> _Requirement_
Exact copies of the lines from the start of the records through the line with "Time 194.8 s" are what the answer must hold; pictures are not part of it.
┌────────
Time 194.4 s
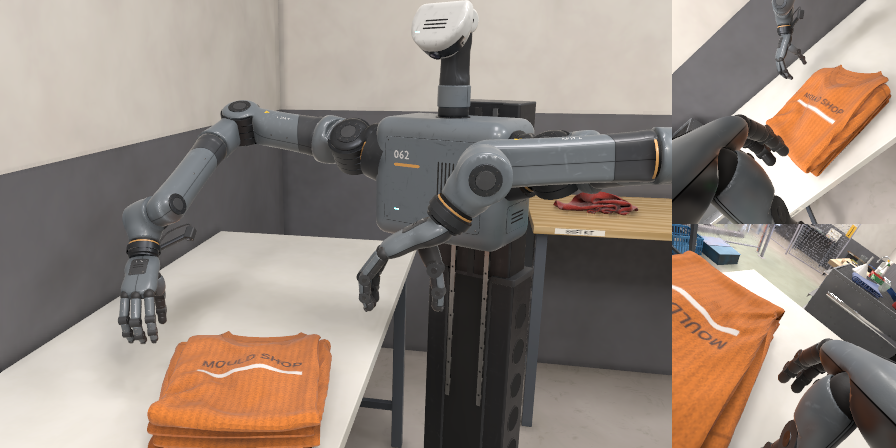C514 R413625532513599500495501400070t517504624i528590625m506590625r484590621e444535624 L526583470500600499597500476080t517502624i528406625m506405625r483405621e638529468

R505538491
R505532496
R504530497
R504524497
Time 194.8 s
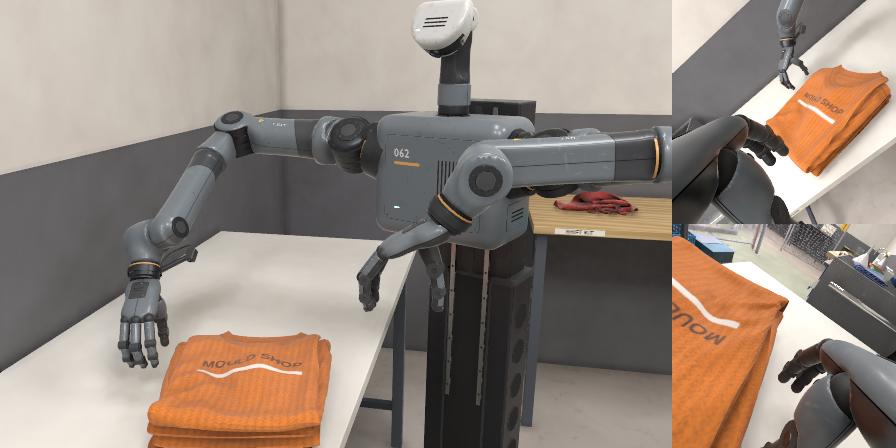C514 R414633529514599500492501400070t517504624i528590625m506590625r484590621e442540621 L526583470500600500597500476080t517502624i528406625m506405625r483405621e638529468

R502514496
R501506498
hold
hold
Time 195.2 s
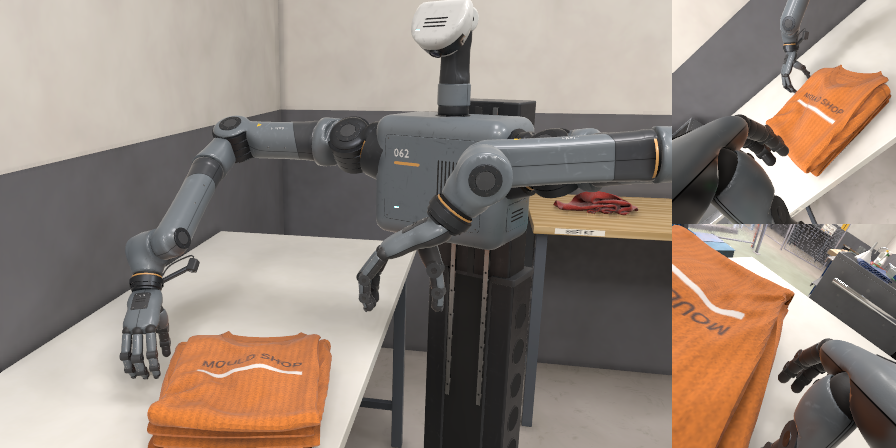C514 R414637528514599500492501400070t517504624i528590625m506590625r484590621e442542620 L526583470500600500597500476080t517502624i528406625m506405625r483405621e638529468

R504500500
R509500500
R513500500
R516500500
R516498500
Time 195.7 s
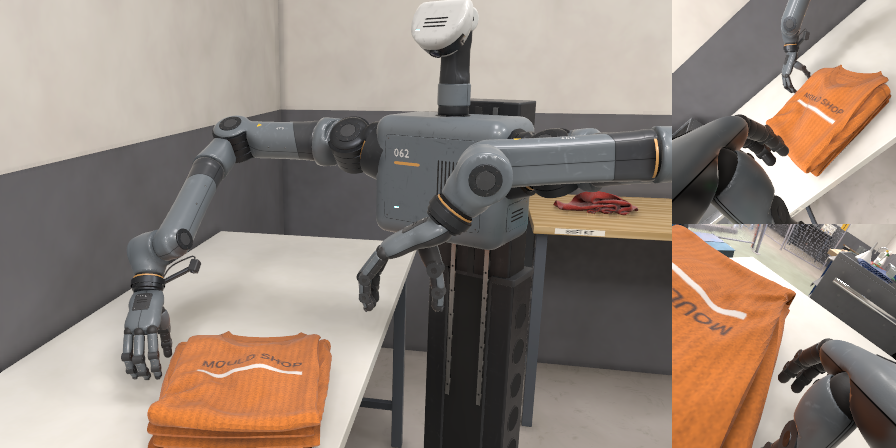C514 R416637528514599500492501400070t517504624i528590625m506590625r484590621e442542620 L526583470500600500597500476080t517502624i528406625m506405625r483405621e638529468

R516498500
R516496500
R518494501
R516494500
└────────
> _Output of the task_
Time 194.4 s
C514 R413625532513599500495501400070t517504624i528590625m506590625r484590621e444535624 L526583470500600499597500476080t517502624i528406625m506405625r483405621e638529468

R505538491
R505532496
R504530497
R504524497
Time 194.8 s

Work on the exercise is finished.